The door opened softly, and an Elf entered with a bowl of fruit--brambleberries, I noticed; and suddenly the memory of Sam’s mother and her recognition of how I loved such berries filled me with a feeling of the pleasure of remembering along with a portion of sadness that she’d not lived long enough to see how great her son had grown to become. A few were set on a small plate for me, and a spoon placed in my hand. I managed to eat them all, and I set down the spoon, grateful to be finished. Elrond again filled the goblet with water and gave it to me to drink, although I found this time I could do little more than sip at it.

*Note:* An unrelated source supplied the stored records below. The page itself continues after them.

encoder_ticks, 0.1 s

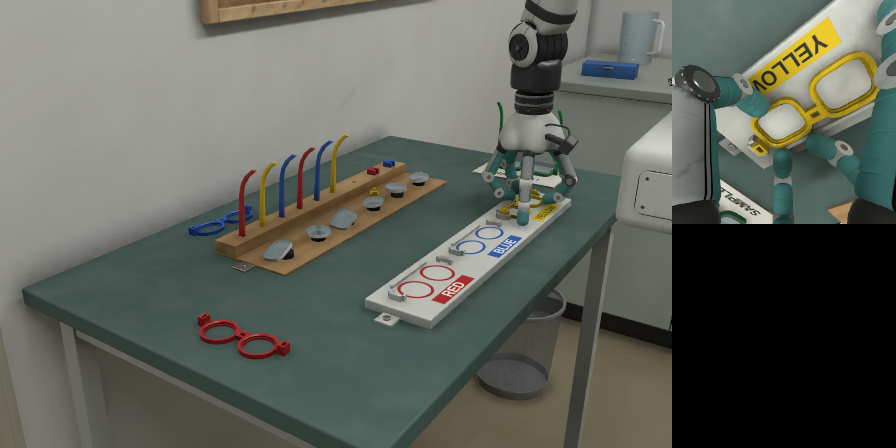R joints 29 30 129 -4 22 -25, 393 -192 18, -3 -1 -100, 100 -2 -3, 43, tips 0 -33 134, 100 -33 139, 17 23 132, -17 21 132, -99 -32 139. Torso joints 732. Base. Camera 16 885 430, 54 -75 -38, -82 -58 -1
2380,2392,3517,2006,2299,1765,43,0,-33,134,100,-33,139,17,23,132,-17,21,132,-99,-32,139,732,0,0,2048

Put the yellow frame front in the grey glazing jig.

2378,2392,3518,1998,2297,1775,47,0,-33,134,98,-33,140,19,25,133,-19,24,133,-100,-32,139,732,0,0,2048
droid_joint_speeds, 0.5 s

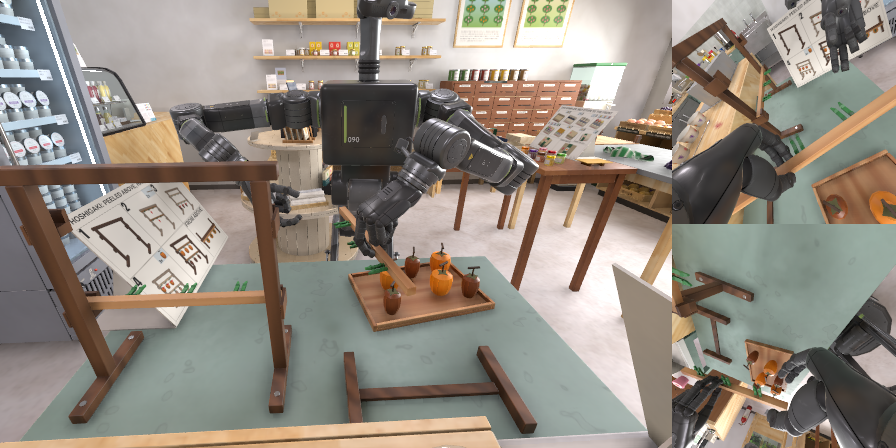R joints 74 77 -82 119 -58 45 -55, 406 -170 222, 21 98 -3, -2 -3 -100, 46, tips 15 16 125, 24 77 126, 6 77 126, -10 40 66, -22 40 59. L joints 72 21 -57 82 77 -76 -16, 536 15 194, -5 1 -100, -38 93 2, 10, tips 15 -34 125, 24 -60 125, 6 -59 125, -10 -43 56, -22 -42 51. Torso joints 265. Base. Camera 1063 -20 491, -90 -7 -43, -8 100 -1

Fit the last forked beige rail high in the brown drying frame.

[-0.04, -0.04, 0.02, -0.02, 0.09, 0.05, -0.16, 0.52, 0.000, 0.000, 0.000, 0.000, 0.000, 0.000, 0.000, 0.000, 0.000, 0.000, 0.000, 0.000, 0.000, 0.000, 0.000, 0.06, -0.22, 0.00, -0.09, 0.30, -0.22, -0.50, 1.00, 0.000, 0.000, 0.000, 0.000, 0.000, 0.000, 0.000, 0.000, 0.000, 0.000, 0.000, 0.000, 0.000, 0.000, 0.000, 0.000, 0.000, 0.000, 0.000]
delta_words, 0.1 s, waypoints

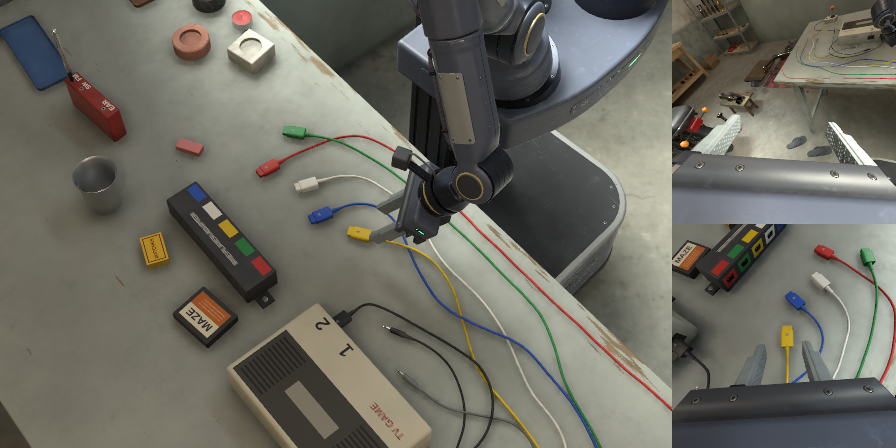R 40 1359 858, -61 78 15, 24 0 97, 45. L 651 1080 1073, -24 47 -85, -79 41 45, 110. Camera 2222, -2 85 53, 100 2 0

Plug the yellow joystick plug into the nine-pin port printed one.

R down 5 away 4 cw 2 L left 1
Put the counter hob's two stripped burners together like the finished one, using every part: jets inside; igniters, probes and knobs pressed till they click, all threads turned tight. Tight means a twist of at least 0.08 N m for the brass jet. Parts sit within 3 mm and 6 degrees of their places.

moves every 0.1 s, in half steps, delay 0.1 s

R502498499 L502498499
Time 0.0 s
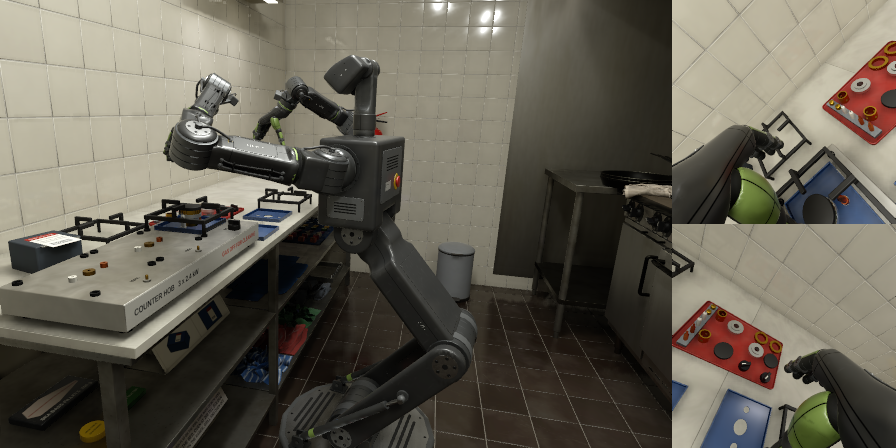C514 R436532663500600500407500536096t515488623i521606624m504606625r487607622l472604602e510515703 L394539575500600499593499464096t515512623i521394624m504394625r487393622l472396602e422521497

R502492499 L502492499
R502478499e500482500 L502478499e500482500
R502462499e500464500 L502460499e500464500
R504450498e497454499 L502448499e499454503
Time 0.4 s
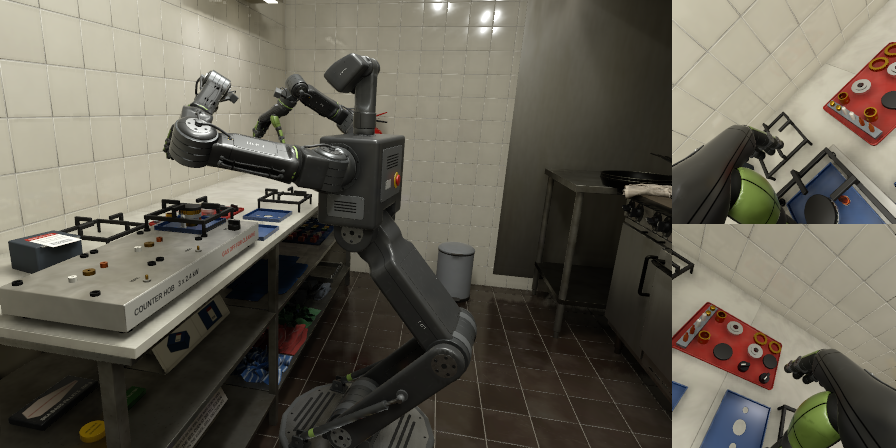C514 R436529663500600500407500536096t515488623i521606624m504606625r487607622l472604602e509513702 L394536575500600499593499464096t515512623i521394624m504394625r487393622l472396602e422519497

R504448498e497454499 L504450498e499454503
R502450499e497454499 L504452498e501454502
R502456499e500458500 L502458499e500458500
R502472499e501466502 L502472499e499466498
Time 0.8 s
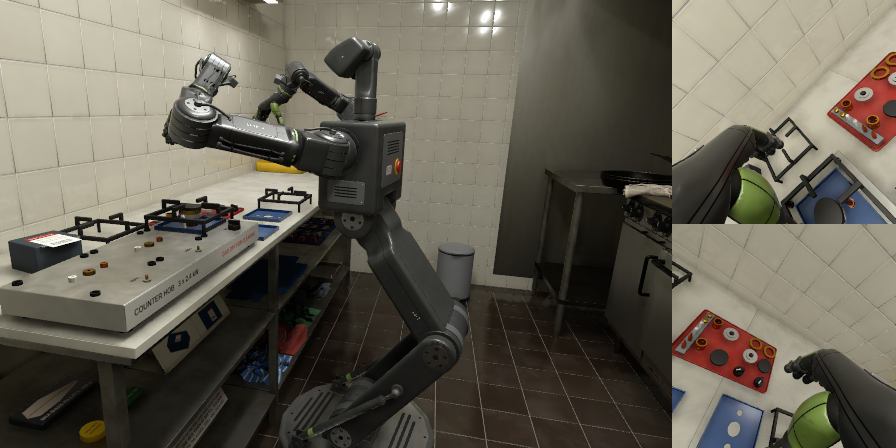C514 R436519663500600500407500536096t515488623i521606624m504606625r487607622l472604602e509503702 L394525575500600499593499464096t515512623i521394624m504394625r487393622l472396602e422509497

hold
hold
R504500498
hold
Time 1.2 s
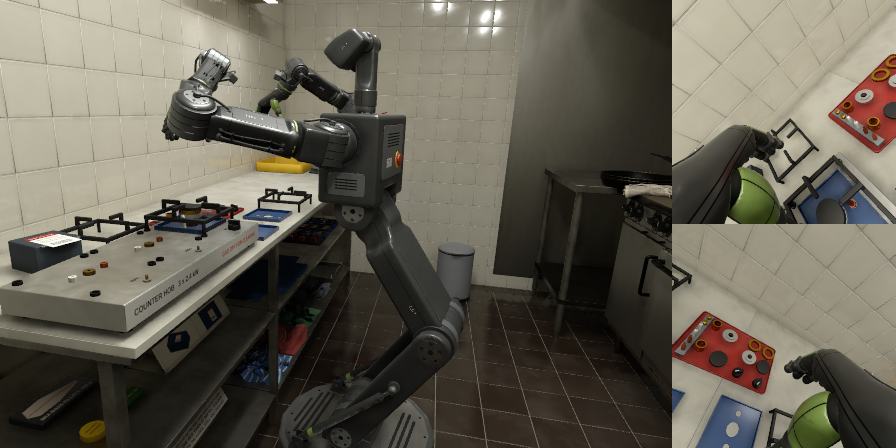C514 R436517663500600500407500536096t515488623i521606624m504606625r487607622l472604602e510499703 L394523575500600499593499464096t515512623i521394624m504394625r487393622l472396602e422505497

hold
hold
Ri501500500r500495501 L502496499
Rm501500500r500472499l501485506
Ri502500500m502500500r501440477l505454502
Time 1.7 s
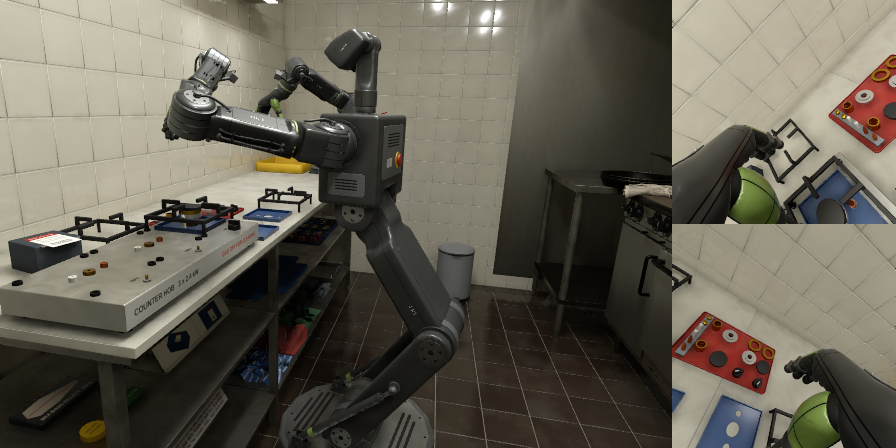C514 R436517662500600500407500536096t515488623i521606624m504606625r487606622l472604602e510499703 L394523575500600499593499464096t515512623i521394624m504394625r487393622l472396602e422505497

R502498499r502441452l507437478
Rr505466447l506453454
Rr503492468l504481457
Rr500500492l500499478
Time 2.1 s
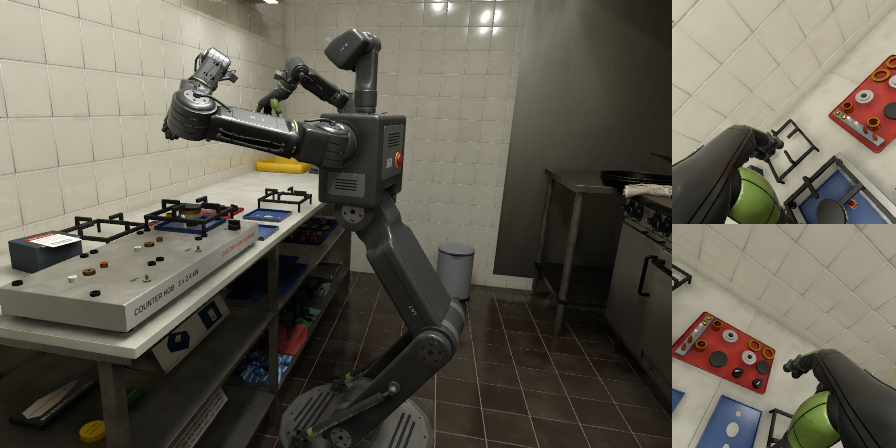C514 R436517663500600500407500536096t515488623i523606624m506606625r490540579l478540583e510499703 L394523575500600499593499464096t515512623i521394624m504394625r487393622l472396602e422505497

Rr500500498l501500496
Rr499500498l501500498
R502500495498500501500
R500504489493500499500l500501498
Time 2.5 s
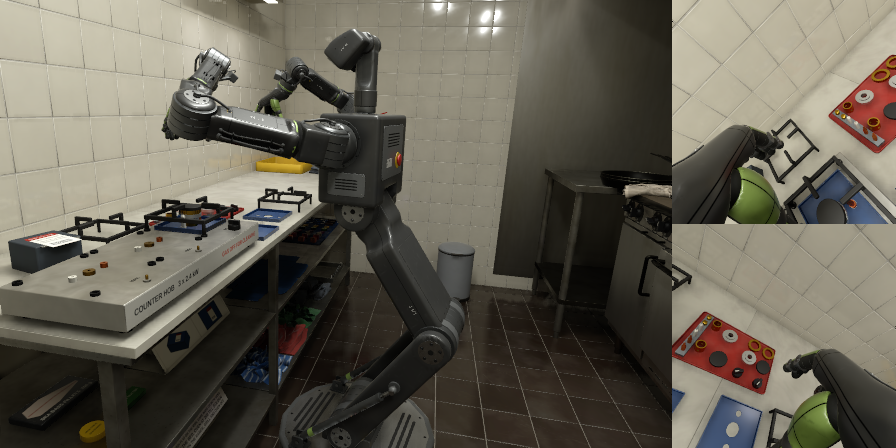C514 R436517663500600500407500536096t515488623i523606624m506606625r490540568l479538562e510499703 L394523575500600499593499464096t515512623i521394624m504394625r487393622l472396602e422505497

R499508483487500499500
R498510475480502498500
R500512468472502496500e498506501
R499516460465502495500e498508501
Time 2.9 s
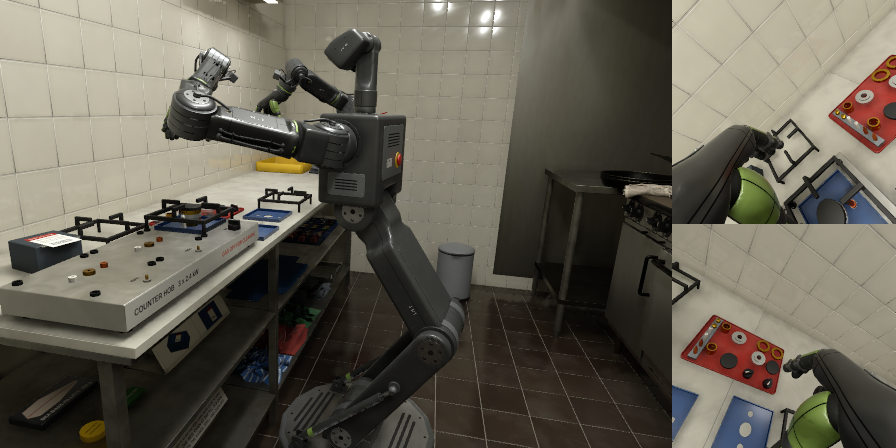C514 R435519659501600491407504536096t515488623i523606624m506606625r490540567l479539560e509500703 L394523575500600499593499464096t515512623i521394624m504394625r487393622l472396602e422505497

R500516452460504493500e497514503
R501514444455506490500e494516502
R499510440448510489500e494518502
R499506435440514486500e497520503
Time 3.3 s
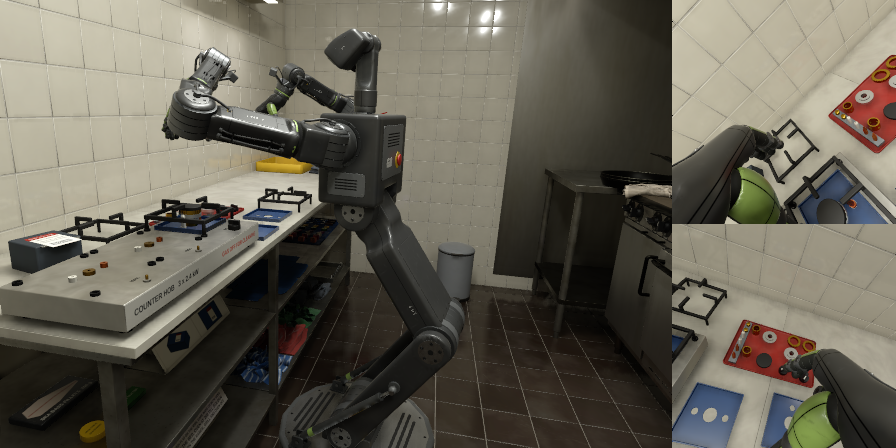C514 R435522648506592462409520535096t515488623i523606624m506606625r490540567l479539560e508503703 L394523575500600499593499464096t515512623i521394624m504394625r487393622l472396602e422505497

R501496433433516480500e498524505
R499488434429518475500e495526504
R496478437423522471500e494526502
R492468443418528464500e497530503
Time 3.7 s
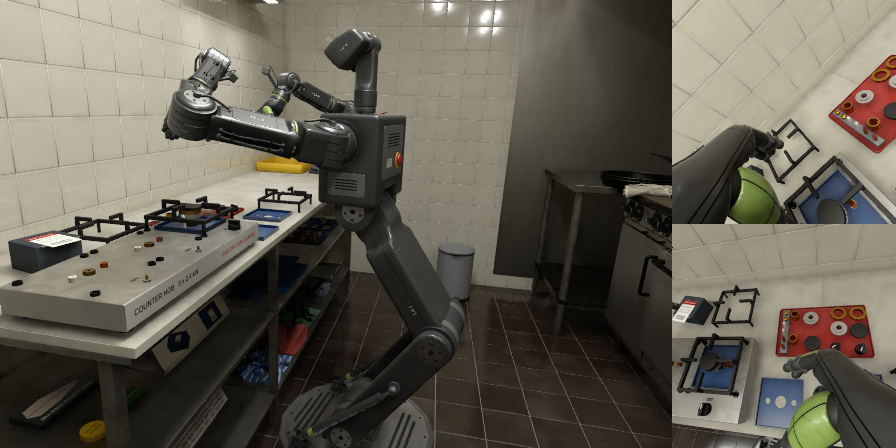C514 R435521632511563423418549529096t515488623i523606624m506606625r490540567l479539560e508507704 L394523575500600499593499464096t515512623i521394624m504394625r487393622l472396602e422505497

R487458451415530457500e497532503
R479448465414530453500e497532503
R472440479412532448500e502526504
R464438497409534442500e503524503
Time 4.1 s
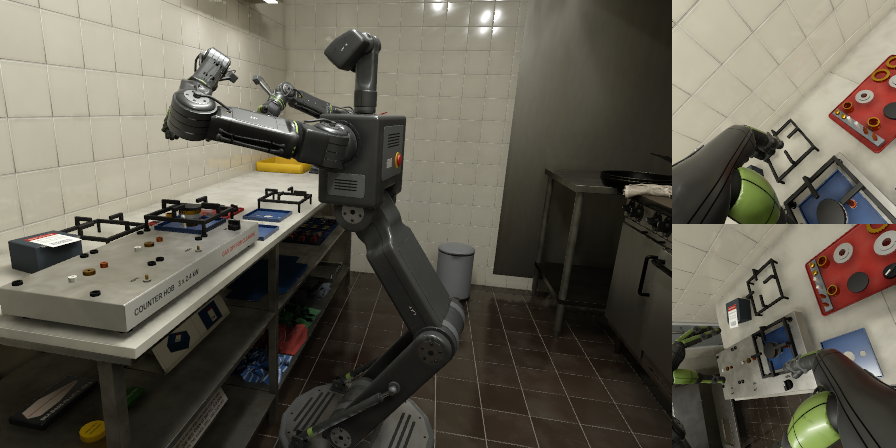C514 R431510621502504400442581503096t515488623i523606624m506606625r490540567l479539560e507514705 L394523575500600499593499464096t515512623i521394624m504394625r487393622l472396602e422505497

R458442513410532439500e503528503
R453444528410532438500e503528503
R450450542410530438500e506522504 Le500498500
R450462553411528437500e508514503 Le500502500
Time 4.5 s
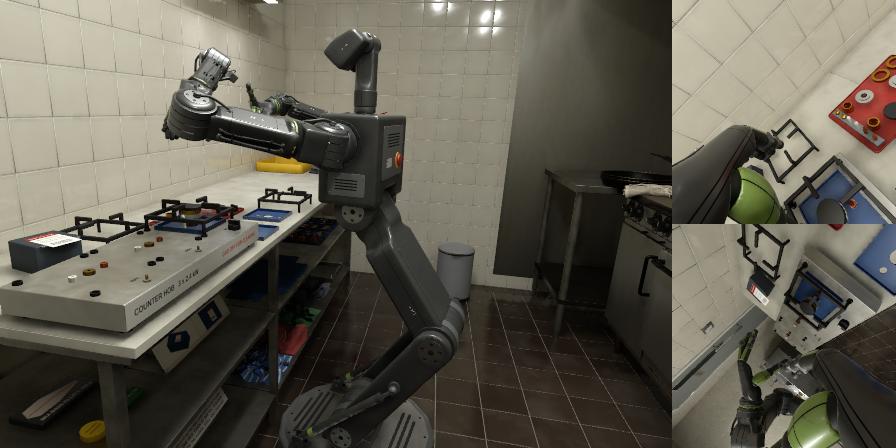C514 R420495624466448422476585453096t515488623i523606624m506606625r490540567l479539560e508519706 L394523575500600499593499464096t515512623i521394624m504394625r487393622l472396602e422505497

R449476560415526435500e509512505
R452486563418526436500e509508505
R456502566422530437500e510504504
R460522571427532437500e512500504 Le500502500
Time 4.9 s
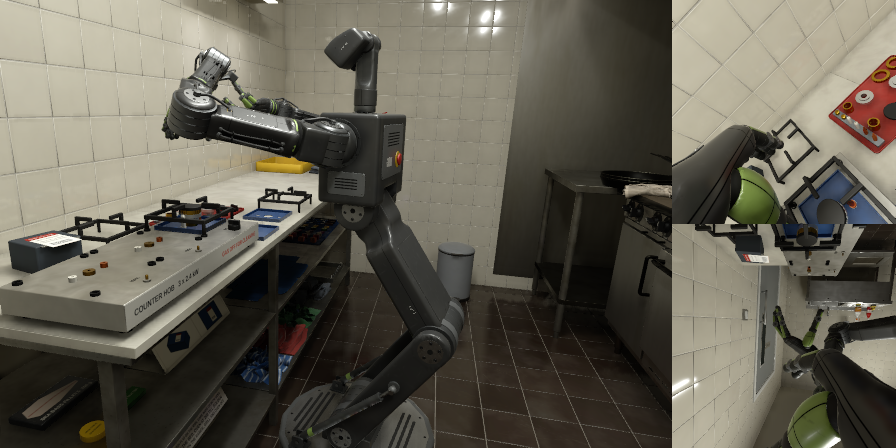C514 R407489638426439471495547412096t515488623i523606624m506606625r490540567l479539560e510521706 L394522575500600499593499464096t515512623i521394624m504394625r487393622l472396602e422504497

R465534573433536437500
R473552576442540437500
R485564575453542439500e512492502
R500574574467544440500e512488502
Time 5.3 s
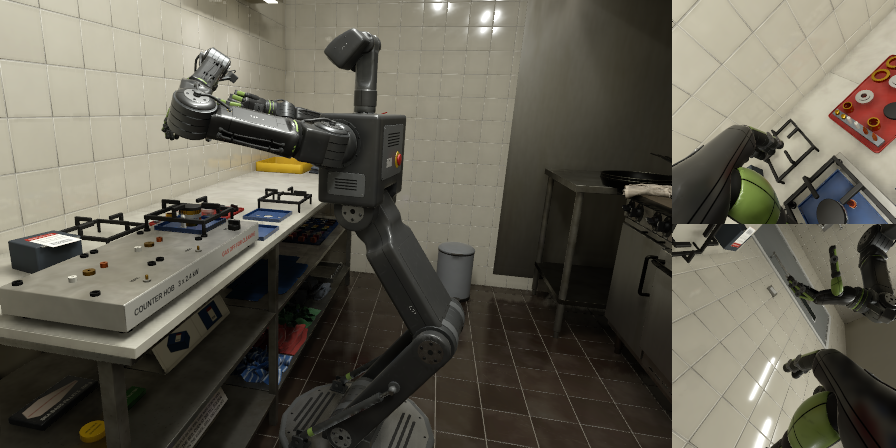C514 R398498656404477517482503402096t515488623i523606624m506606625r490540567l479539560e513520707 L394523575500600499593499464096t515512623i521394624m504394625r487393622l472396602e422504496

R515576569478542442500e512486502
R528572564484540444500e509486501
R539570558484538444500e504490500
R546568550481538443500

Finally Galadriel spoke again. "You need not come into the salon if it overwhelms you. But you do need at times to leave your cabin and to be with others. At such times we will gladly meet you here. And be warned we will be watching you and watching over you, Ringbearer. You deserve to be able to know sheer joy once more ere you take that Way." And Elrond took me back to my room. The brazier was once again lit, and as he helped me disrobe and put on again the nightshirt, a knock at the door heralded the arrival of Gildor once more, this time carrying the basin of water and a packet of athelas leaves. As I readied myself for sleep Elrond again set the bowl into its place in the ring over the brazier, breathed on one of the leaves and bruised it, then dropped it gently into the now steaming water as he sang the Invocation over it. He then aided me into the high bed and settled the coverings low over my chest, opened the shirt to examine my shoulder, then had me sit up higher so he could look at the place on the back of my neck which still had the ability to make Sam blanch, and sighed. He place his hand upon it, and sang over it. As he sang, Gandalf opened the door and entered, placed his right hand over Elrond’s, and joined the singing. This time Light did not fill me, but instead it felt as if some of the darkness which had begun seeking to engulf my body and soul was being forced out of me, and relieved I finally lay back and sighed, then closed my eyes and let sleep take me.